Sociobiology: The New Synthesis (1975). The book drew together Hamilton’s inclusive fitness, Trivers’ reciprocal altruism, and the gene-centric perspective into a systematic account of social behaviour across the animal kingdom — from colonial invertebrates through social insects to vertebrate societies. Twenty-six of twenty-seven chapters cover non-human animals and were received as a major synthesis.

The final chapter extended the framework to human societies — proposing that aggression, sex roles, religion, and other social patterns have evolutionary origins amenable to biological analysis. Wilson framed the extension as a research programme, not a set of conclusions: the claim was that human social behaviour, like that of other animals, has been shaped by natural selection and can be studied as such.

The response was immediate and polarising. Lewontin, Gould, and other members of the Sociobiology Study Group at Harvard published a public critique in The New York Review of Books (1975), arguing that the extension to humans amounted to genetic determinism with political implications — echoes of Social Darwinism and biological justifications for inequality. Wilson rejected the determinism characterisation, framing the programme as a research project on the evolutionary origins of behaviour rather than a political claim about its inevitability. The debate over whether the critique’s framing was fair has continued since. The substance of the controversy — how far evolutionary analysis of behaviour can be extended to humans, and what the political stakes are — runs through evolutionary psychology and remains contested.


The group selection turn

In his late career, Wilson reversed his position on the units of selection. The Social Conquest of Earth (2012) and a 2010 Nature paper (with Martin Nowak and Corina Tarnita) argued that inclusive fitness theory is mathematically flawed and that group selection — selection acting on groups of organisms, favouring groups whose members cooperate — is the correct framework for understanding the evolution of eusociality and human social behaviour.

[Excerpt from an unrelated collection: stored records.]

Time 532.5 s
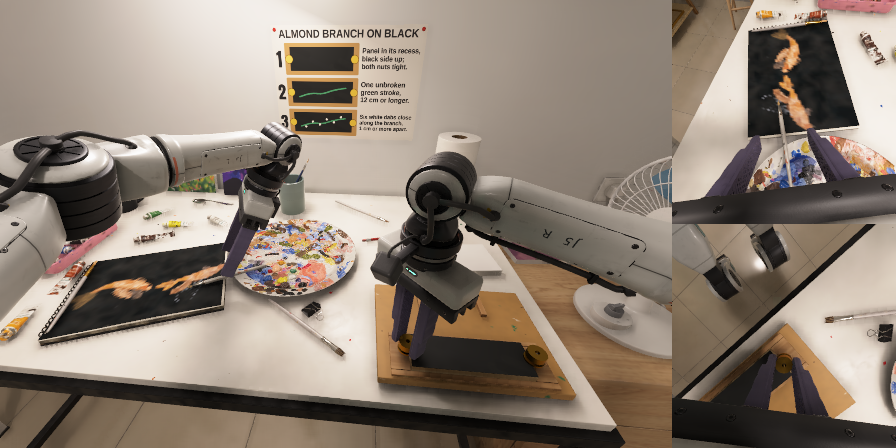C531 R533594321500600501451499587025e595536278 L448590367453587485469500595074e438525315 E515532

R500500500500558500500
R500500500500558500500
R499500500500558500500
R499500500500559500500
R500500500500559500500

The reversal provoked sharp criticism from the inclusive fitness community. A response letter in Nature signed by 137 evolutionary biologists defended inclusive fitness theory and challenged the Nowak-Tarnita-Wilson paper’s mathematical claims. The debate is ongoing; Wilson’s late-career position remains a minority view within evolutionary biology, though the broader question of whether selection operates at multiple levels continues to be productive.

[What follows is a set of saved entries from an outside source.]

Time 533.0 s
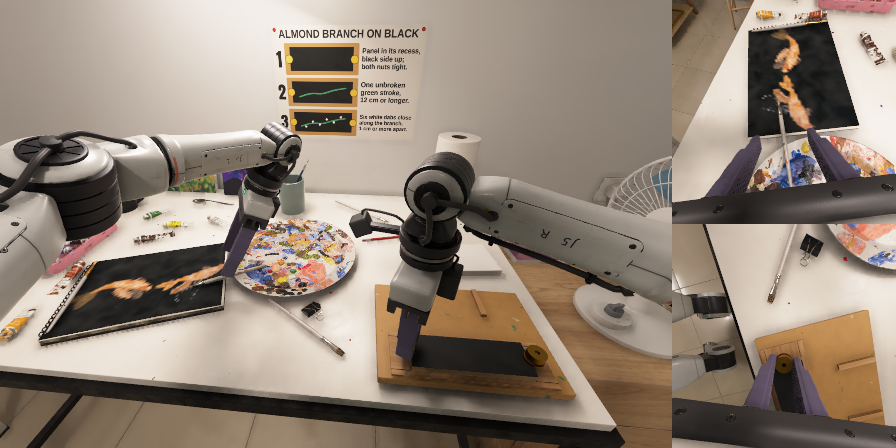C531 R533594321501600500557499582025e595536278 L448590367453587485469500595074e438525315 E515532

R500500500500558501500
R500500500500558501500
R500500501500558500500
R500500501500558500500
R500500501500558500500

Biodiversity and conservation

From the 1980s onward, Wilson became the most prominent scientific advocate for biodiversity conservation. Biophilia (1984) proposed that humans have an innate affinity for other living organisms. The Diversity of Life (1992) laid out the biodiversity crisis for a general audience. The Half-Earth proposal (2016) argued that half of Earth’s surface should be set aside as protected habitat to prevent mass extinction.

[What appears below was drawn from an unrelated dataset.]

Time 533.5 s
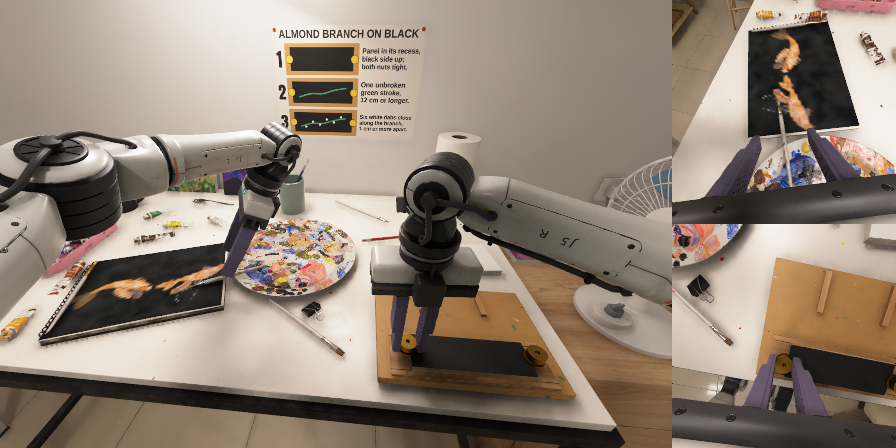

Wilson coined the term “biodiversity” (in its shortened form; the full “biological diversity” predates him) and was instrumental in placing the concept at the centre of conservation policy. His advocacy was grounded in his scientific work — island biogeography provided the theoretical framework for understanding how habitat loss drives extinction.


Where Wilson stops

Wilson’s programme is biological and synthetic — it seeks to bring behaviour, ecology, and social organisation under the umbrella of evolutionary biology. The extension to human societies assumes that the same evolutionary logic that explains ant colonies and bird flocks applies, in principle, to human cultures. What the programme does not address is the degree to which human cultural transmission — language, institutions, symbolic systems — constitutes a domain with its own dynamics, not reducible to biological evolution even if it originated in it. The boundary between biological explanation and cultural explanation is where the sociobiology debate has always sat, and Wilson’s programme stays on the biological side of it.